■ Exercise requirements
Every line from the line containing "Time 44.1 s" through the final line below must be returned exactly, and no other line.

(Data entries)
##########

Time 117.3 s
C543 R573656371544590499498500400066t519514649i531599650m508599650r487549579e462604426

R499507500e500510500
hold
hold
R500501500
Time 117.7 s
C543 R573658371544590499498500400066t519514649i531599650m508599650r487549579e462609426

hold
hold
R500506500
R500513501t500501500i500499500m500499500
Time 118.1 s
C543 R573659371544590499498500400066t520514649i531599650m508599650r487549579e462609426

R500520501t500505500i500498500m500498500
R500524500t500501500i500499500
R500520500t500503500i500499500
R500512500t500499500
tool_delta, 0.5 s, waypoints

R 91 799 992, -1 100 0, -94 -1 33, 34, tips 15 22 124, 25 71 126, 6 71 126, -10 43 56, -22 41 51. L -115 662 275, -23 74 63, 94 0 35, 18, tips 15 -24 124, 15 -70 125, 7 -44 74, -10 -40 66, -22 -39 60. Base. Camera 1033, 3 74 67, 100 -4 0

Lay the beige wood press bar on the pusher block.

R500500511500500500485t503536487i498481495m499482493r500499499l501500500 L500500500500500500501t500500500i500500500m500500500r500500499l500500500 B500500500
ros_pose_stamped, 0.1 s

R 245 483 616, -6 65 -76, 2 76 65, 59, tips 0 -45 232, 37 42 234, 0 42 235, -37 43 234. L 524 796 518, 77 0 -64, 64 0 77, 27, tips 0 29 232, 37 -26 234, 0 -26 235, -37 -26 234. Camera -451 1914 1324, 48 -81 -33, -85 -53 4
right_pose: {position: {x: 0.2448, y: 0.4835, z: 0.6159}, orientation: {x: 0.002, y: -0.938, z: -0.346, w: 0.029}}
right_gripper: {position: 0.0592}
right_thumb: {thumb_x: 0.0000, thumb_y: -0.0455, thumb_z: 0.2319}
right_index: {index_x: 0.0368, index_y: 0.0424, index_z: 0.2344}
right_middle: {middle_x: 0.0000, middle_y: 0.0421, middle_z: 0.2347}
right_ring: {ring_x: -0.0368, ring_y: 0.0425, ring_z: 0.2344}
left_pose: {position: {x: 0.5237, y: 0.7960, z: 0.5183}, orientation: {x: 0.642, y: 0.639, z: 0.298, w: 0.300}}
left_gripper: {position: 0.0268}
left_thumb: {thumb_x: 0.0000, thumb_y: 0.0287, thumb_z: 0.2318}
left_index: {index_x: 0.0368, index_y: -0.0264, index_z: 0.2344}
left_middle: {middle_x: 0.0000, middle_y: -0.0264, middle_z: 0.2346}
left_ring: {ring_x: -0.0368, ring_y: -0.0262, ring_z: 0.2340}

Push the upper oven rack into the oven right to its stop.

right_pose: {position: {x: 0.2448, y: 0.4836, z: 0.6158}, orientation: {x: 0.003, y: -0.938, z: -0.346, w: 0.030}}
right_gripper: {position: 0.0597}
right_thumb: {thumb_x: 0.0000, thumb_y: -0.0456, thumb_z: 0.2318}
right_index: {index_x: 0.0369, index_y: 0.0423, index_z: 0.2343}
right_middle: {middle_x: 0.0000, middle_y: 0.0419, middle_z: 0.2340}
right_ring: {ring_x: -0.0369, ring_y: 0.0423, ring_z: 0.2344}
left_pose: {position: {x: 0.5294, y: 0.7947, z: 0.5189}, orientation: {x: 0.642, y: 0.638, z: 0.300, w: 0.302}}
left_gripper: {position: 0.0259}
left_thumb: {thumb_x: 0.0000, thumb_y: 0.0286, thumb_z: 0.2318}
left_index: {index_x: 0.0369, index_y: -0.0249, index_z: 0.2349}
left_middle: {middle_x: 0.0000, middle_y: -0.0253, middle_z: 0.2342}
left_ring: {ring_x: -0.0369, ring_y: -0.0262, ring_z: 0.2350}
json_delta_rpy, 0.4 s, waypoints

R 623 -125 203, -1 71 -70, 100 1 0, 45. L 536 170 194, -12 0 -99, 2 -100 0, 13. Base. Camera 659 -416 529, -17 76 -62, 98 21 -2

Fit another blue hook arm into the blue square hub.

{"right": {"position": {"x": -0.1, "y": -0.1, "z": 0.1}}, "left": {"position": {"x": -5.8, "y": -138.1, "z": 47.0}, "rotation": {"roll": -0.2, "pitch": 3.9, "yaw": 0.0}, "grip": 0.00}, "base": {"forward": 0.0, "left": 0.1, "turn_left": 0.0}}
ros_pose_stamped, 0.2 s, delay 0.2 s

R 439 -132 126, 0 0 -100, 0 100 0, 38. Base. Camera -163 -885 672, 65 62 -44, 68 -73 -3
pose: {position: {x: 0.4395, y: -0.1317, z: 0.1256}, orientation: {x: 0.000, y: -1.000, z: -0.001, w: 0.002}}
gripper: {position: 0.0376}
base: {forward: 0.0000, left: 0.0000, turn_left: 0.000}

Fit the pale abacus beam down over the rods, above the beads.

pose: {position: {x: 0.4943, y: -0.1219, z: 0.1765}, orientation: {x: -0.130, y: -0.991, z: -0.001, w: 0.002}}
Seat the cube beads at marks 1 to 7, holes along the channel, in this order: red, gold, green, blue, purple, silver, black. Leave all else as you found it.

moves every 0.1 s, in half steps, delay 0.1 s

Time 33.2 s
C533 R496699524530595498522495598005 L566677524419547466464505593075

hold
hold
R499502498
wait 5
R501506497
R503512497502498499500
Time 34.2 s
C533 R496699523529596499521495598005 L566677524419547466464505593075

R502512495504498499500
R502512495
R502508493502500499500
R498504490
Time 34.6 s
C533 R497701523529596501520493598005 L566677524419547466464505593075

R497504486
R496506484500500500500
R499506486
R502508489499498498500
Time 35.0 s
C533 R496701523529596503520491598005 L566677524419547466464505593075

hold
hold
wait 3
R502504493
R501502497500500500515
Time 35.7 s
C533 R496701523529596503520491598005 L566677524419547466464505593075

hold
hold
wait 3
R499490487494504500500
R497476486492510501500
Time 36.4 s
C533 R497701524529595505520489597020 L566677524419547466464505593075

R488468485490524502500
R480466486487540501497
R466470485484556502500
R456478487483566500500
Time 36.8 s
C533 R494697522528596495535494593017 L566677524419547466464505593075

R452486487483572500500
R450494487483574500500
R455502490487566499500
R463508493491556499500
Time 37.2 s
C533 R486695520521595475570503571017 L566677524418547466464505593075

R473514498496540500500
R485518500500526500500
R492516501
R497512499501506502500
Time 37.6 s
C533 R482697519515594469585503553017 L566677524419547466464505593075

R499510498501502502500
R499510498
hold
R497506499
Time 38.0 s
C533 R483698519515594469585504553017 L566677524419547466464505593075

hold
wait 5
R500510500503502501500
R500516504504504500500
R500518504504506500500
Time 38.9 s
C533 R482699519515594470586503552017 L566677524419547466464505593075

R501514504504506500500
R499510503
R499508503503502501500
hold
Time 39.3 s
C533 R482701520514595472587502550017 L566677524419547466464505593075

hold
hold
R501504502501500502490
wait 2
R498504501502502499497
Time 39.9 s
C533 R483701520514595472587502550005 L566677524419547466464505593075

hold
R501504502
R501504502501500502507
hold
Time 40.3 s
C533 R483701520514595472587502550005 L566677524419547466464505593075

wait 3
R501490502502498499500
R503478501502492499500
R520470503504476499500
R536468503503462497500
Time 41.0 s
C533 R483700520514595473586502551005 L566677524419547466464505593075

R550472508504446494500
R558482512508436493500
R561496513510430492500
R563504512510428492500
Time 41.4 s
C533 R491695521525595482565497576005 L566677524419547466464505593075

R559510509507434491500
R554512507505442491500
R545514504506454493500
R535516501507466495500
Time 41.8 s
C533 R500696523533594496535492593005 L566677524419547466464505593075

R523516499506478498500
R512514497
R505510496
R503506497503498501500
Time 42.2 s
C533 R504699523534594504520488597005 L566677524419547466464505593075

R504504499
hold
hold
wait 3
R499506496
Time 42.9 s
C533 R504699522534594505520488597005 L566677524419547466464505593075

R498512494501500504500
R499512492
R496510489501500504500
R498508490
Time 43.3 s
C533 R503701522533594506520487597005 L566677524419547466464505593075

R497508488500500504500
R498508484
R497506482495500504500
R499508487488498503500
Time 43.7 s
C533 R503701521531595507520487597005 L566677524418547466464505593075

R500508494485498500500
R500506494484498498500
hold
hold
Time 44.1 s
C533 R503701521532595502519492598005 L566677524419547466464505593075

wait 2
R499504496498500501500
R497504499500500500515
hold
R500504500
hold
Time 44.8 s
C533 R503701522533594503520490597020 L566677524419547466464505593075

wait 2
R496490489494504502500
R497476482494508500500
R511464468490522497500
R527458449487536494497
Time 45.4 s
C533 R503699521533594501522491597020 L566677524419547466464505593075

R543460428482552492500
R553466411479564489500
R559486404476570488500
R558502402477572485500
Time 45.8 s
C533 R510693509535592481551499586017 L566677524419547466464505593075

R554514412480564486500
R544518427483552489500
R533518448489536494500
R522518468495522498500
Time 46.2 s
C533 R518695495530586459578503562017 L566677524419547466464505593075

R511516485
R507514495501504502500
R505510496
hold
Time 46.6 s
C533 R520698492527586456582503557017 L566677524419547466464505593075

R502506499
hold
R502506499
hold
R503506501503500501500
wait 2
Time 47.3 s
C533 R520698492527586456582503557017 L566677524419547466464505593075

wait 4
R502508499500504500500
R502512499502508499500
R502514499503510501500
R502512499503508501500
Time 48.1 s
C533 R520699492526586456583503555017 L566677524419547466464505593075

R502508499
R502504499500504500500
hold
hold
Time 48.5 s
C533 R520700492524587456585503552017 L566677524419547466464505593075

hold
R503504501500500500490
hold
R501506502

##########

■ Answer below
Time 44.1 s
C533 R503701521532595502519492598005 L566677524419547466464505593075

wait 2
R499504496498500501500
R497504499500500500515
hold
R500504500
hold
Time 44.8 s
C533 R503701522533594503520490597020 L566677524419547466464505593075

wait 2
R496490489494504502500
R497476482494508500500
R511464468490522497500
R527458449487536494497
Time 45.4 s
C533 R503699521533594501522491597020 L566677524419547466464505593075

R543460428482552492500
R553466411479564489500
R559486404476570488500
R558502402477572485500
Time 45.8 s
C533 R510693509535592481551499586017 L566677524419547466464505593075

R554514412480564486500
R544518427483552489500
R533518448489536494500
R522518468495522498500
Time 46.2 s
C533 R518695495530586459578503562017 L566677524419547466464505593075

R511516485
R507514495501504502500
R505510496
hold
Time 46.6 s
C533 R520698492527586456582503557017 L566677524419547466464505593075

R502506499
hold
R502506499
hold
R503506501503500501500
wait 2
Time 47.3 s
C533 R520698492527586456582503557017 L566677524419547466464505593075

wait 4
R502508499500504500500
R502512499502508499500
R502514499503510501500
R502512499503508501500
Time 48.1 s
C533 R520699492526586456583503555017 L566677524419547466464505593075

R502508499
R502504499500504500500
hold
hold
Time 48.5 s
C533 R520700492524587456585503552017 L566677524419547466464505593075

hold
R503504501500500500490
hold
R501506502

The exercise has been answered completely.